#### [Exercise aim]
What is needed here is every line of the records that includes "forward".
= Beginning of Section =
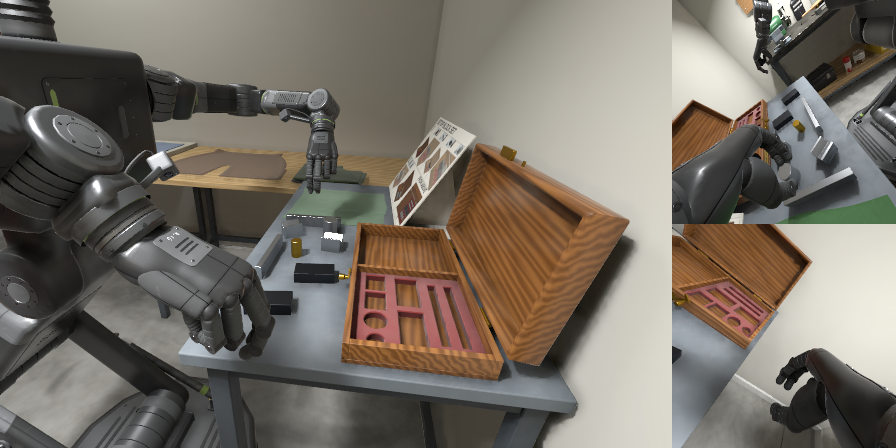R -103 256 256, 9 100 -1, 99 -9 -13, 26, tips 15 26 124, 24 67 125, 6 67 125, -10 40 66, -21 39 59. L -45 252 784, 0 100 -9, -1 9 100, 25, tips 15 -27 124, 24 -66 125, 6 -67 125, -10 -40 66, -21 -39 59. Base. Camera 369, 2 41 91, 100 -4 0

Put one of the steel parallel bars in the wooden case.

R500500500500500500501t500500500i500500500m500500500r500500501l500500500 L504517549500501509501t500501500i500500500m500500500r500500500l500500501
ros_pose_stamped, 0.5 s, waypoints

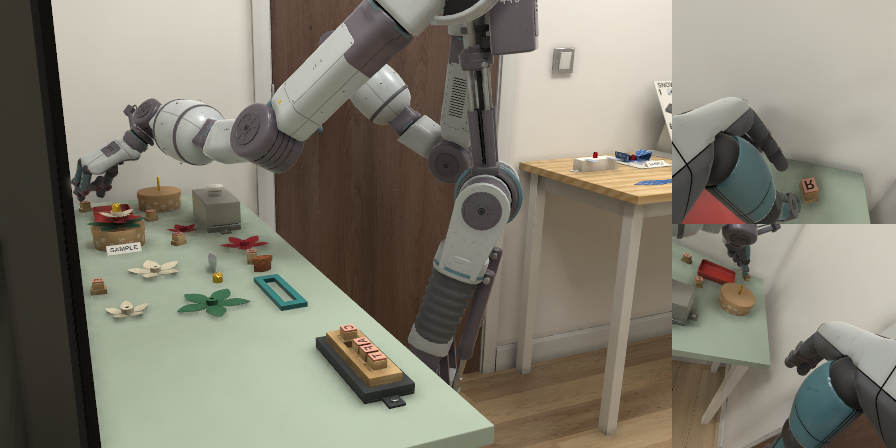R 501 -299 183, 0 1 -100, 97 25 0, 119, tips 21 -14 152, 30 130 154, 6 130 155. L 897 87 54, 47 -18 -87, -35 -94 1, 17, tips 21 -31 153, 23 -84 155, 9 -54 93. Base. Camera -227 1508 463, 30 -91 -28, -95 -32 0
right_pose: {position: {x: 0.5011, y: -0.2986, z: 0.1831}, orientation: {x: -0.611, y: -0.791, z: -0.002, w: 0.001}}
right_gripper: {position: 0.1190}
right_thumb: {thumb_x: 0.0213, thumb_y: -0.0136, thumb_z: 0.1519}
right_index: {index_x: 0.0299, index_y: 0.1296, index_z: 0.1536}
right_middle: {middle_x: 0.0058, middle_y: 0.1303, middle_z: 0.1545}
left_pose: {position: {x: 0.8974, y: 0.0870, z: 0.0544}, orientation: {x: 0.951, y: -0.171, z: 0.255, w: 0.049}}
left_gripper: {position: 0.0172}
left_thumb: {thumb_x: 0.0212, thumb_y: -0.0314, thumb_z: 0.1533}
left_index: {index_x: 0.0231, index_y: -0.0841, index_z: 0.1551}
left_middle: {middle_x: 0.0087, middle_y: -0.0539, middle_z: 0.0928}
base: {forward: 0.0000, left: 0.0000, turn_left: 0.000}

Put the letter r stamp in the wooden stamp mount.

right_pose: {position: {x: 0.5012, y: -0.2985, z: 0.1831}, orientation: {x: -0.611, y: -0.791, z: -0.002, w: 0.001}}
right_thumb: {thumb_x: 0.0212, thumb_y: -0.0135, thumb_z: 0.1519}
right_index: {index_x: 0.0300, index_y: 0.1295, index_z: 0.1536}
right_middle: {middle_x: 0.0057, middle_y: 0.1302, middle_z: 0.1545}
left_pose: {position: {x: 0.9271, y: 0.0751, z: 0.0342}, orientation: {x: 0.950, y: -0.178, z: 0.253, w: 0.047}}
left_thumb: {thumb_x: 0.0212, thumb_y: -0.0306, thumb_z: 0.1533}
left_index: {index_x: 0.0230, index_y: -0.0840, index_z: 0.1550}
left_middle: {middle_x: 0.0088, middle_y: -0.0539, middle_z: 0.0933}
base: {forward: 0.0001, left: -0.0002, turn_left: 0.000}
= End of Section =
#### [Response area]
base: {forward: 0.0000, left: 0.0000, turn_left: 0.000}
base: {forward: 0.0001, left: -0.0002, turn_left: 0.000}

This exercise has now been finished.